L’INTERVISTA/ FRANCESCO BARBATO

Ha attirato su di se le ire di tutto il Parlamento dopo aver ripreso, e poi fatto trasmettere, le immagini di suoi colleghi che confessavano di essere incollati alla poltrona per tornaconto personale. Ma Francesco Barbato non si scompone: «Per fermarmi devono bruciarmi vivo».

di GIORGIO VELARDI

Tutti contro uno, uno contro tutti. Il deputato dell’Idv Francesco Barbato è riuscito a mettere d’accordo i nemici storici della politica italiana, compresa l’opposizione leghista, dopo essersi travestito da 007 ed aver ripreso le confessioni-shock di alcuni colleghi, poi andate in onda nel programma Gli Intoccabili de La7. «Dobbiamo lasciarci alle spalle una politica maleodorante e consociativa che oggi Pd-Pdl e Terzo Polo stanno praticando», dichiara al Punto.

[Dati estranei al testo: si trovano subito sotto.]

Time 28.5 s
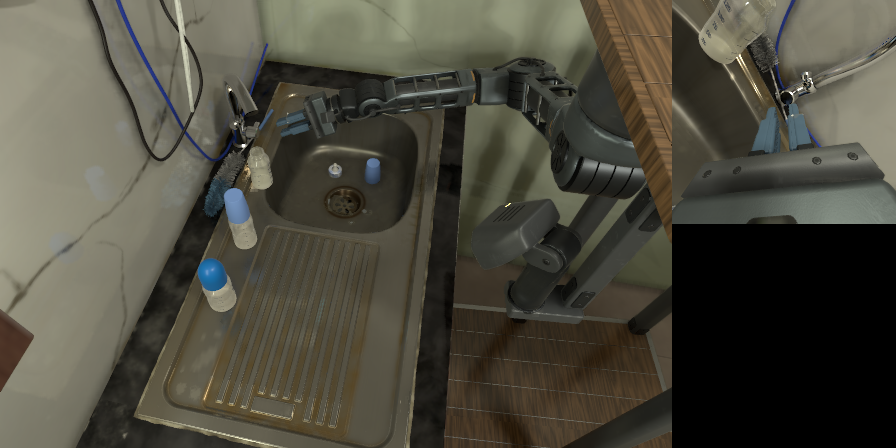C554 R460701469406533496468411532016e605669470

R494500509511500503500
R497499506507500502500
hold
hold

Onorevole, per una volta è riuscito a mettere d’accordo tutti: destra, sinistra, centro. Pure la Lega. Le chiedo: sta bene? Qualcuno (Massimo Vannucci del Pd, ndr) è arrivato a dire che le romperebbe volentieri la testa.

«Le reazioni di Vannucci e Vaccaro del Pd o di Crosetto (Pdl) rappresentano quella politica distante dai cittadini e che si irrita se ne metti in discussione vizi e privilegi piuttosto che correggersi. Sto benissimo e come il mio più illustre conterraneo, il nolano Giordano Bruno, devono solo bruciarmi vivo per fermarmi».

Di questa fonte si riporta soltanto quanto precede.